1. The problem statement, all variables and given/known data

Show that for the one-dimensional linear harmonic oscillator the Hamiltonian is:
[; H = \frac{1}{2}[P^2+\omega ^2 X^2]-\frac{1}{2}\omega \hbar ;]

[; =\frac{1}{2}[P+i\omega X][P-i\omega X]+\frac{1}{2} \omega \hbar ;]

where P, X are the momentum and position operators, respectively, and [; X= \sqrt{m}x ;].

2. Relevant equations
[; H = \frac{1}{2}[P^2+\omega ^2 X^2]-\frac{1}{2}\omega \hbar ;]

[; =\frac{1}{2}[P+i\omega X][P-i\omega X]+\frac{1}{2} \omega \hbar ;]

[; X= \sqrt{m}x ;] [; P = p/ \sqrt{m}} ;]

Sch. Eqn.: [;-\frac{\hbar}{2m}\frac{d^2\Psi }{dx^2}+\frac{1}{2}m\omega^2x^2\Psi = E\Psi ;].

3. The attempt at a solution

So as from what I can tell [; [P+i\omega X] ;] refers to the +x direction and [;
[P-i\omega X] ;] is in the -x direction. The momentum operator is going to be [; P = p/ \sqrt{m}} ;].

Sch. Eqn.: [;-\frac{\hbar}{2m}\frac{d^2\Psi }{dx^2}+\frac{1}{2}m\omega^2x^2\Psi = E\Psi ;].

So what I assume is Sch.Eqn. must be solved algebraically.
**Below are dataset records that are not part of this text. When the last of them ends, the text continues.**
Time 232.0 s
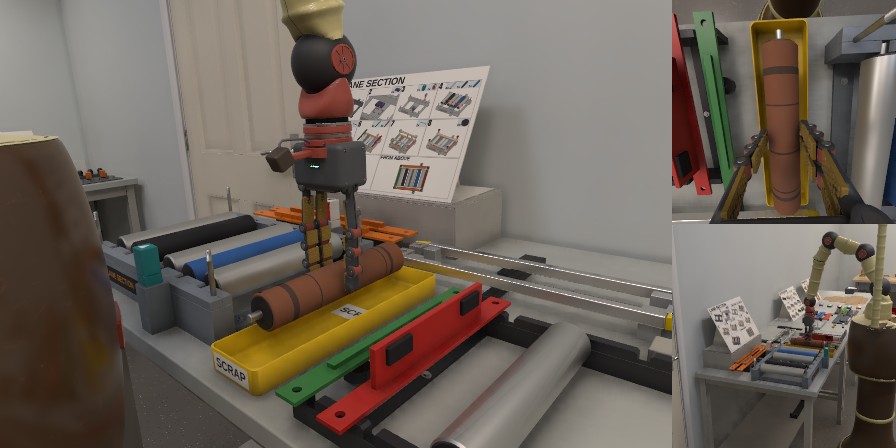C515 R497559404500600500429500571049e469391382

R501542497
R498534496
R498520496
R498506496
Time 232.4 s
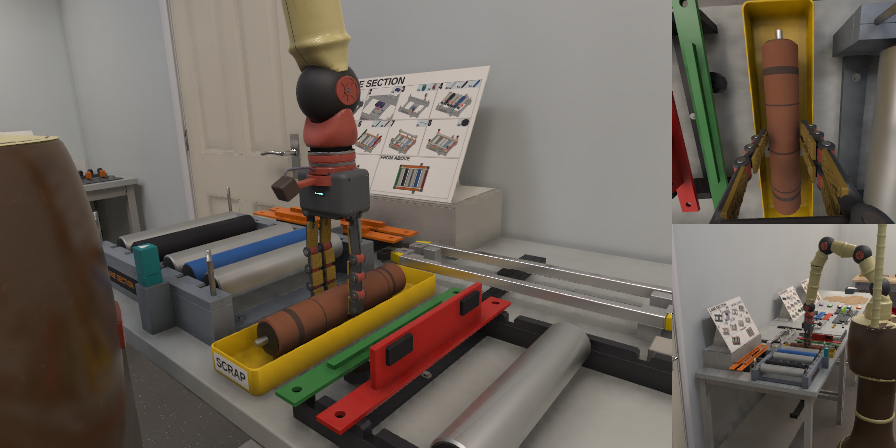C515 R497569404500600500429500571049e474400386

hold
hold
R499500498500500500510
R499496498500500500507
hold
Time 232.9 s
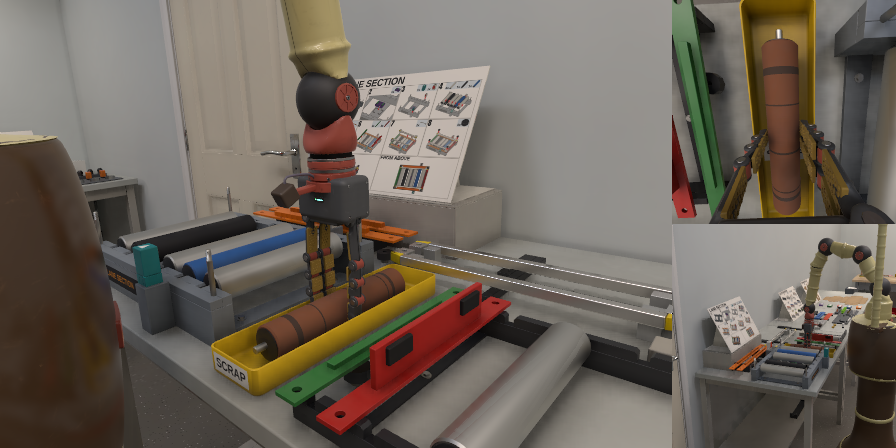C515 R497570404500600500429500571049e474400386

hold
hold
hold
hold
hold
From there we can get our Hamiltonian.

Any suggestions?

2. Nov 28, 2015

nrqed

I corrected all your TeX tags so that the equations will show up properly.
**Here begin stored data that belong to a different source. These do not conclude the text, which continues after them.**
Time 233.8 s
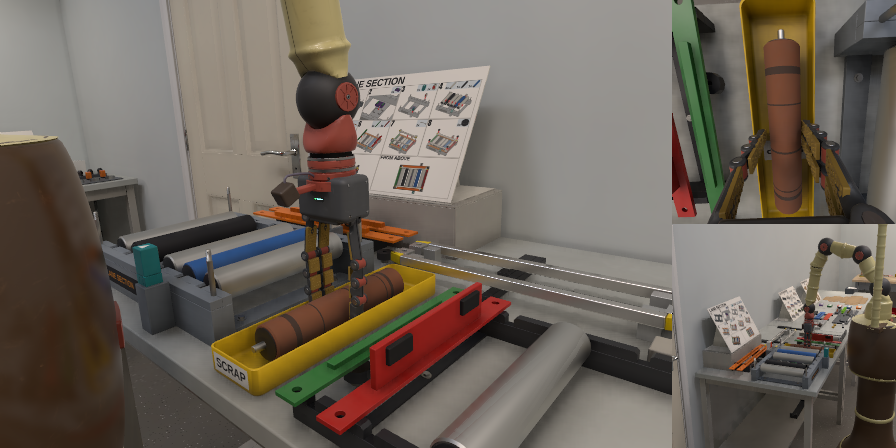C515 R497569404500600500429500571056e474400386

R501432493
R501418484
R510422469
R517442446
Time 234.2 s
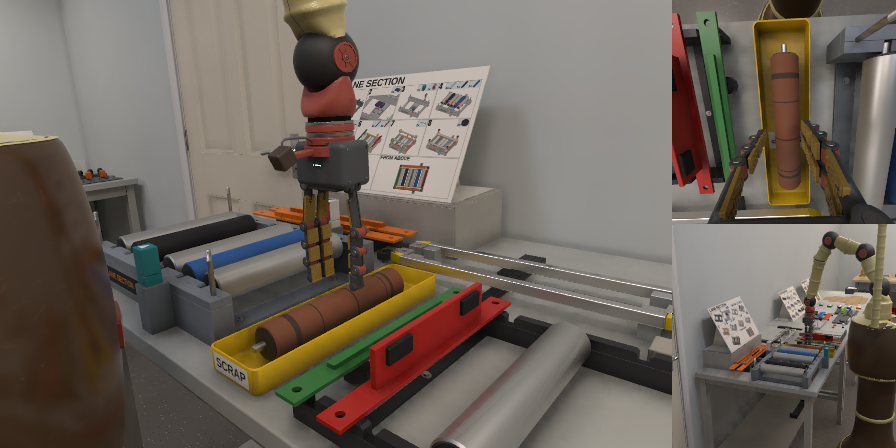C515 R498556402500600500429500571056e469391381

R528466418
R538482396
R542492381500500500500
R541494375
First:, the $P \pm i \omega x$ have nothing to do with momentum along +x or -x, each P is actually $P_x$ and may be positive or negative.

The Hamiltonian is simply the operator H in $H \psi = E \psi$ so you may read it off directly from the Schrodinger equation that you wrote. Then to show the second form, you may simply expand out the second form and use what you know about the commutator of P and X.

3. Nov 29, 2015

Patrick McBride

Ok so I had a crack at it and this is what I've gotten:

$\frac{P^2}{2m} +\frac{1}{2}kx^2 =H$ Harmonic Oscillator Hamiltonian

$-\frac{\hbar^2}{2m} \frac{d^2\Psi }{dx^2}+\frac{1}{2}kx^2 \Psi = E \Psi$ Schrodinger Equation for energy eigenstates.

$\omega =\sqrt{\frac{k}{m}}$ Replace spring constant with classical oscillator frequency.

$\frac{p^2}{2m} = \frac{1}{2}(\frac{p}{\sqrt{m}})^2 = \frac{1}{2}P^2$ Simplifying using the momentum operator $P$.

$X^2 = (\sqrt{m}x)^2 = mx^2$ We can do the same for our position operator $X$.

$H =\frac{1}{2}P^2 + \frac{1}{2}\omega ^2 X^2 = \frac{1}{2}(P^2 +\omega^2 X^2)$ Subbing into our equation for $H$.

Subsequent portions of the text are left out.